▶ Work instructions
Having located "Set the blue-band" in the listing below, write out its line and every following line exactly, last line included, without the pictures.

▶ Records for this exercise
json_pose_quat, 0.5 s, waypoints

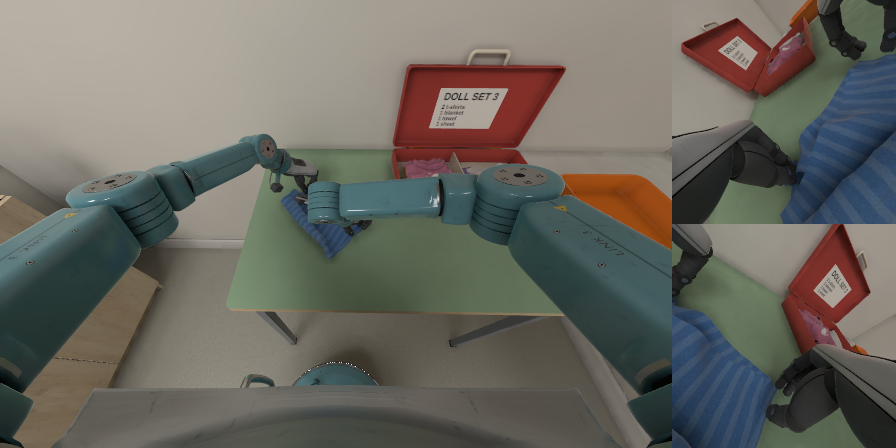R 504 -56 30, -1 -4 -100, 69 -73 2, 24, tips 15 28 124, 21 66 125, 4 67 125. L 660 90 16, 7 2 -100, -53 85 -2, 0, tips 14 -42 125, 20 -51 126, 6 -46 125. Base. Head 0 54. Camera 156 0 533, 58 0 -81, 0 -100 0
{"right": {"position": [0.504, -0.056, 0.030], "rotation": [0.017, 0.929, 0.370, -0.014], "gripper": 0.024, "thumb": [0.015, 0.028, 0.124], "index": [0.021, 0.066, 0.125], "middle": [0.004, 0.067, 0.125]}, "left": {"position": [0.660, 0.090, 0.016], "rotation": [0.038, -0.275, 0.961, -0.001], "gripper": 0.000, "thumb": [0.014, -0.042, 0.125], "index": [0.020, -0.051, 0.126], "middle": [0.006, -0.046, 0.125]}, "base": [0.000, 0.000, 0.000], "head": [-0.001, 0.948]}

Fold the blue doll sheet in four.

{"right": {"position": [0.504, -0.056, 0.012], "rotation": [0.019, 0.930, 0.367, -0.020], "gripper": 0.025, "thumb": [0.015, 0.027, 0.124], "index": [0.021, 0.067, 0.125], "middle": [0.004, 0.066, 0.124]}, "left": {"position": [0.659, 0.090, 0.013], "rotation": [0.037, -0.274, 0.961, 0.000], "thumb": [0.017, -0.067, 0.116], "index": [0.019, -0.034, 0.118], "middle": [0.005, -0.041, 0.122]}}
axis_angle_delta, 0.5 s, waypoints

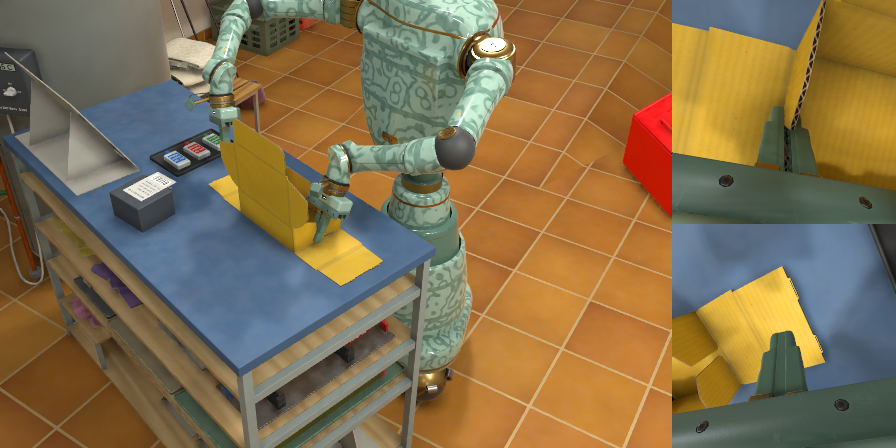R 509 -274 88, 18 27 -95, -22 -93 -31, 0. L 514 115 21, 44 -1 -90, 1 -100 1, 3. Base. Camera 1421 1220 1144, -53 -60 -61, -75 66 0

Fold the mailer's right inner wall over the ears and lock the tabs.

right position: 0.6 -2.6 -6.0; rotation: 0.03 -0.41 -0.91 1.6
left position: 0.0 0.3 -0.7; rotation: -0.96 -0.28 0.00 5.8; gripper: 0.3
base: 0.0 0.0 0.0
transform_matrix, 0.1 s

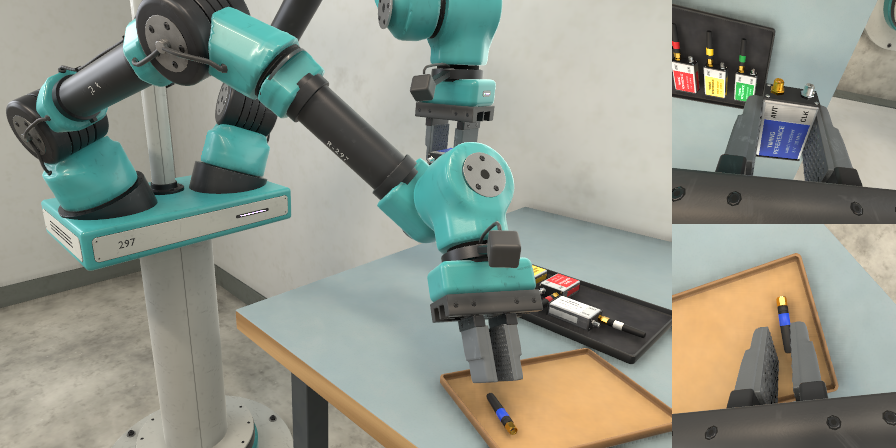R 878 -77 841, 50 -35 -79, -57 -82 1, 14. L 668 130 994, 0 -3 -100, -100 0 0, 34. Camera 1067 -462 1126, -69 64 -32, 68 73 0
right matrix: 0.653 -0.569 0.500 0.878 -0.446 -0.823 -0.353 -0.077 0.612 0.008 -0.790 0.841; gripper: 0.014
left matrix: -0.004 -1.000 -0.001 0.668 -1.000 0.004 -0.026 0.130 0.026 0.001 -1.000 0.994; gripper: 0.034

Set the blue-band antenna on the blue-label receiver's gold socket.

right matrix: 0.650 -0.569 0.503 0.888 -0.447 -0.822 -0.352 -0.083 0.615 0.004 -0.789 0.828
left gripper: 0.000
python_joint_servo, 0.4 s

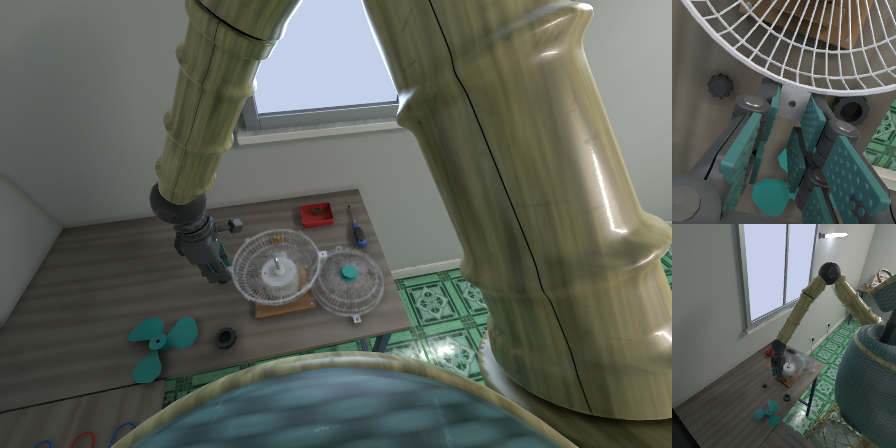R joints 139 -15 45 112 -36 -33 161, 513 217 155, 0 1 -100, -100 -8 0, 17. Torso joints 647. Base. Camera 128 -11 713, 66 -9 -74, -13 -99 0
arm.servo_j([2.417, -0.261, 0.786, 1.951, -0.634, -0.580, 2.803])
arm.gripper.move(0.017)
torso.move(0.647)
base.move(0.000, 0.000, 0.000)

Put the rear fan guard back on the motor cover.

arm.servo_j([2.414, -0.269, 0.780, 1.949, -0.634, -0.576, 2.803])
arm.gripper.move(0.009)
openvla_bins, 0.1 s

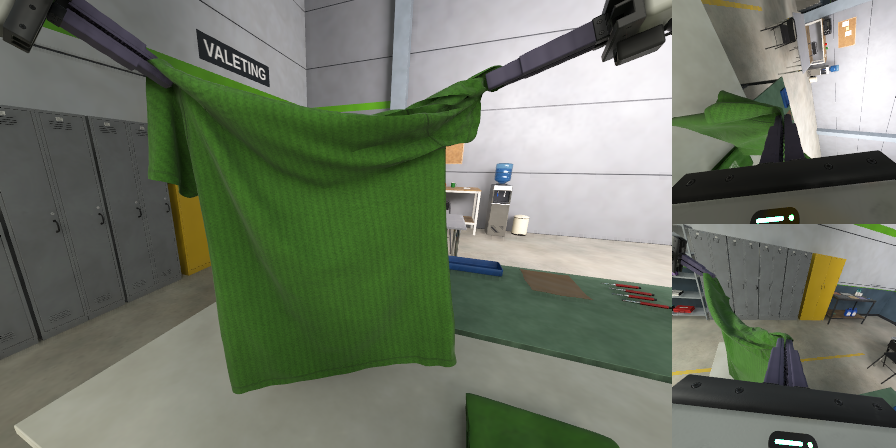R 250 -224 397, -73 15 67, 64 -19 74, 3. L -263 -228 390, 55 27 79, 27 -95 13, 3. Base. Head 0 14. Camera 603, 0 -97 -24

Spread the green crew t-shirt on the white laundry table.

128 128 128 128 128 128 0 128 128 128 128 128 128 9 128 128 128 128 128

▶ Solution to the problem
Set the blue-band antenna on the blue-label receiver's gold socket.

right matrix: 0.650 -0.569 0.503 0.888 -0.447 -0.822 -0.352 -0.083 0.615 0.004 -0.789 0.828
left gripper: 0.000
python_joint_servo, 0.4 s

R joints 139 -15 45 112 -36 -33 161, 513 217 155, 0 1 -100, -100 -8 0, 17. Torso joints 647. Base. Camera 128 -11 713, 66 -9 -74, -13 -99 0
arm.servo_j([2.417, -0.261, 0.786, 1.951, -0.634, -0.580, 2.803])
arm.gripper.move(0.017)
torso.move(0.647)
base.move(0.000, 0.000, 0.000)

Put the rear fan guard back on the motor cover.

arm.servo_j([2.414, -0.269, 0.780, 1.949, -0.634, -0.576, 2.803])
arm.gripper.move(0.009)
openvla_bins, 0.1 s

R 250 -224 397, -73 15 67, 64 -19 74, 3. L -263 -228 390, 55 27 79, 27 -95 13, 3. Base. Head 0 14. Camera 603, 0 -97 -24

Spread the green crew t-shirt on the white laundry table.

128 128 128 128 128 128 0 128 128 128 128 128 128 9 128 128 128 128 128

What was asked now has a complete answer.